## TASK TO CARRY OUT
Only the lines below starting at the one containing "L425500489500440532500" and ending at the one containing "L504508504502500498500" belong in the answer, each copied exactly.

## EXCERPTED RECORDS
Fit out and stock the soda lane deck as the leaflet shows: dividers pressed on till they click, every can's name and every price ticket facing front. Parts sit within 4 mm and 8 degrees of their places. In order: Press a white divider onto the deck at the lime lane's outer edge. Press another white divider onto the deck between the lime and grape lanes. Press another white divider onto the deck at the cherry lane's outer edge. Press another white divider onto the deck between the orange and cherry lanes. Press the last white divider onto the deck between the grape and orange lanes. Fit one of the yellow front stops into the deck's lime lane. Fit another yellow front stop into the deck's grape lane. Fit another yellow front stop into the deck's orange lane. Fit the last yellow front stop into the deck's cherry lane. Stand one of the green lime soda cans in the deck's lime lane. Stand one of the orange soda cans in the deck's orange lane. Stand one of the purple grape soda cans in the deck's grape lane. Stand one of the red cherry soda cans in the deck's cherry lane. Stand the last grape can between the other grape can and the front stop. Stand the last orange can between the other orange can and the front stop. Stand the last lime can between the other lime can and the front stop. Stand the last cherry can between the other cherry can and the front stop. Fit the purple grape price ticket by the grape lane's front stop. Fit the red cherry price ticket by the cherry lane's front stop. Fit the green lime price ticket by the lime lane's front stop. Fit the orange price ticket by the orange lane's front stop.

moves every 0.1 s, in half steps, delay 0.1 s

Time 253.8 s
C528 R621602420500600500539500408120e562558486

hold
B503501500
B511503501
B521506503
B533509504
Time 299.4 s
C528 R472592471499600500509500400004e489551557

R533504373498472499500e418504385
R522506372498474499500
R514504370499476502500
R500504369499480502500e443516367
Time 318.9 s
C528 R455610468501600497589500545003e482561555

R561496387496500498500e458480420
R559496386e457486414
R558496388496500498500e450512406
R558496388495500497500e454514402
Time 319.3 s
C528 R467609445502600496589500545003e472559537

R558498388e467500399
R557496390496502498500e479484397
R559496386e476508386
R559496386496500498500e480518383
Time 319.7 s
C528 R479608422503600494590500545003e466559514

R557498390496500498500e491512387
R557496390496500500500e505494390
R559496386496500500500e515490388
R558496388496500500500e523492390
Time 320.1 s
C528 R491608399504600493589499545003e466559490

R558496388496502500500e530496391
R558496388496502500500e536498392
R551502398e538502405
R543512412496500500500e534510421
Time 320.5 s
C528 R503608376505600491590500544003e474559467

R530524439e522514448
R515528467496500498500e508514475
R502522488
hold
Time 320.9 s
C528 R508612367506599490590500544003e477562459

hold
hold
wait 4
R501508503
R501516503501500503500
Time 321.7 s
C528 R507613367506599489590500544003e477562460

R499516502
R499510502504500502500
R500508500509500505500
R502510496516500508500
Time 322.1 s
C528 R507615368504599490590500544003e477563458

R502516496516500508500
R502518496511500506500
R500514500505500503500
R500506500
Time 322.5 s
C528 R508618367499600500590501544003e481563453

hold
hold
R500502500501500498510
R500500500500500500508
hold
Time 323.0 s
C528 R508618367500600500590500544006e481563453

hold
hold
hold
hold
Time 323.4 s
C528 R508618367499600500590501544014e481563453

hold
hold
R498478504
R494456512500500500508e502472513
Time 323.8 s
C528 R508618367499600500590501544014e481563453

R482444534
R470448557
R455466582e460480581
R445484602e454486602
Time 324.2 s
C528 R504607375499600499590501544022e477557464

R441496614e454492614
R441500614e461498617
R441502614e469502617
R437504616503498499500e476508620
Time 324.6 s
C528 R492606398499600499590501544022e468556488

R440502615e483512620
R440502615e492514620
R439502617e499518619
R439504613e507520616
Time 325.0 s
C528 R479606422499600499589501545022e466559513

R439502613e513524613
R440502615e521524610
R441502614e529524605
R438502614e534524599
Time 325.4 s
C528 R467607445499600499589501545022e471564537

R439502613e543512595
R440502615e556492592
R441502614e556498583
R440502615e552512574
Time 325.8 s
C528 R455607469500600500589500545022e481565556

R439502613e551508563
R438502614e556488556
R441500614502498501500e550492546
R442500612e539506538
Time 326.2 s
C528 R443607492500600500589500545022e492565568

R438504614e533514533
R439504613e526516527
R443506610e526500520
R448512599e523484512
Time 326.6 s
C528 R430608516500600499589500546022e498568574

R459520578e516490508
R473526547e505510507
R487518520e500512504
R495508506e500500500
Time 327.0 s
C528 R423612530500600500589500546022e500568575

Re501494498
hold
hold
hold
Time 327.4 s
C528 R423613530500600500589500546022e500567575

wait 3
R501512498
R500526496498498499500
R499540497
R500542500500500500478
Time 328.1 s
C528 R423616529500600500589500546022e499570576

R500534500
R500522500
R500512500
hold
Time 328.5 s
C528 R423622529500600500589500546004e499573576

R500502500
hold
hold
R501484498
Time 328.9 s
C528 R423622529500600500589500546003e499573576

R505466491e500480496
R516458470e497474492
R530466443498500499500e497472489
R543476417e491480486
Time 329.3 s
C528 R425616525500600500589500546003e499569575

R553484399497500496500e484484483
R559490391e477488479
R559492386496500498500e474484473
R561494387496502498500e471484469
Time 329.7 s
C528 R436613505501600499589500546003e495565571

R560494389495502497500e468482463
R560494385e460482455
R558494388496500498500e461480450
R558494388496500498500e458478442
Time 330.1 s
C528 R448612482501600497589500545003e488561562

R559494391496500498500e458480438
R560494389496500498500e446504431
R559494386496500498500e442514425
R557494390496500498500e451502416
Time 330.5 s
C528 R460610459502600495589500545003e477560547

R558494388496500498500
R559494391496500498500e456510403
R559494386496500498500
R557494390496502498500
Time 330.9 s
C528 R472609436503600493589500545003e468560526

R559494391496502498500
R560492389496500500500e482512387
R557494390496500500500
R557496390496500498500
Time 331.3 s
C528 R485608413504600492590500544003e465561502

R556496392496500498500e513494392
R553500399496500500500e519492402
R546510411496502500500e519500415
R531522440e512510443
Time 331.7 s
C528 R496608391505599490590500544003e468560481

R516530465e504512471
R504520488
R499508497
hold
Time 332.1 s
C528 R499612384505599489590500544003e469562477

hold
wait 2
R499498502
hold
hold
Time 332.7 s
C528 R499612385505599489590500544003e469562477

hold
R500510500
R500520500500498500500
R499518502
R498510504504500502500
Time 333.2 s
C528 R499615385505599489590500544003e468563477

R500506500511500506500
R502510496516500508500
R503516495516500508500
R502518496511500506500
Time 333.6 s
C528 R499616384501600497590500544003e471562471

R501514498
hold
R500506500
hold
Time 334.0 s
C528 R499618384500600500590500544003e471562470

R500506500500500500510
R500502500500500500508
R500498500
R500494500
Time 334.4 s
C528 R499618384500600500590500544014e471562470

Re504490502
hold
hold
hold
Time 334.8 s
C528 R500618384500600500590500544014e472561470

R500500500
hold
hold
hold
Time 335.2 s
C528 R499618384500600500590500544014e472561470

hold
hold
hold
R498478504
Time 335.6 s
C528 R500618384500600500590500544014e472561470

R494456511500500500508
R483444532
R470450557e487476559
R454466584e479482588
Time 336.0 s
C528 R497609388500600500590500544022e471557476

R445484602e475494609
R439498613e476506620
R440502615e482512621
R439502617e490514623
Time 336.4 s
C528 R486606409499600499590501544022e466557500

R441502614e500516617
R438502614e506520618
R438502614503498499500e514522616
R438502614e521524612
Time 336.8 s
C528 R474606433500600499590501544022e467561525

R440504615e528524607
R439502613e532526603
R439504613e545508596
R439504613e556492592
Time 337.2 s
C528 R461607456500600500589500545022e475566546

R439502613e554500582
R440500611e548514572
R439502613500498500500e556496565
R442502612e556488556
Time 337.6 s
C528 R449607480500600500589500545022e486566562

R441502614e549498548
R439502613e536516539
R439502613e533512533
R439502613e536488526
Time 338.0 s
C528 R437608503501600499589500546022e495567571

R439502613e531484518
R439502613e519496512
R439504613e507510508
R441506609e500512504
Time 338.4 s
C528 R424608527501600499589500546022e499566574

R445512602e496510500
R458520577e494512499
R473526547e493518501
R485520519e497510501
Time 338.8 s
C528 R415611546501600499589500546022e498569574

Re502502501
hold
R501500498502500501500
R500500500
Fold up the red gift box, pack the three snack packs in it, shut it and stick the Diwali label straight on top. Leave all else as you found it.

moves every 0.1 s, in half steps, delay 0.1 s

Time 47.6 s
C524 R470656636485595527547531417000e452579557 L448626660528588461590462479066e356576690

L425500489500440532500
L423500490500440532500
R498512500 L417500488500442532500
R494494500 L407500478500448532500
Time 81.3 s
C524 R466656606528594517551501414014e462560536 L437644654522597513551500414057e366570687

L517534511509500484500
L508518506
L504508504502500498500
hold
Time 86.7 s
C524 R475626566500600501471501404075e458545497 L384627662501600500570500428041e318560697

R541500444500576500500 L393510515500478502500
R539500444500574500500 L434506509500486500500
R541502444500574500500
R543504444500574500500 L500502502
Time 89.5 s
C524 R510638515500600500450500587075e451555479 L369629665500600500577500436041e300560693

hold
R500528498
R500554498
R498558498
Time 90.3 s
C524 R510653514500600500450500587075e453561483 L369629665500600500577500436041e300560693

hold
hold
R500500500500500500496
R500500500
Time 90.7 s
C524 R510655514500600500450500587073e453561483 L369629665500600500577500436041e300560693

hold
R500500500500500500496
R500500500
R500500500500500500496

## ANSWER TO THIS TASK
L425500489500440532500
L423500490500440532500
R498512500 L417500488500442532500
R494494500 L407500478500448532500
Time 81.3 s
C524 R466656606528594517551501414014e462560536 L437644654522597513551500414057e366570687

L517534511509500484500
L508518506
L504508504502500498500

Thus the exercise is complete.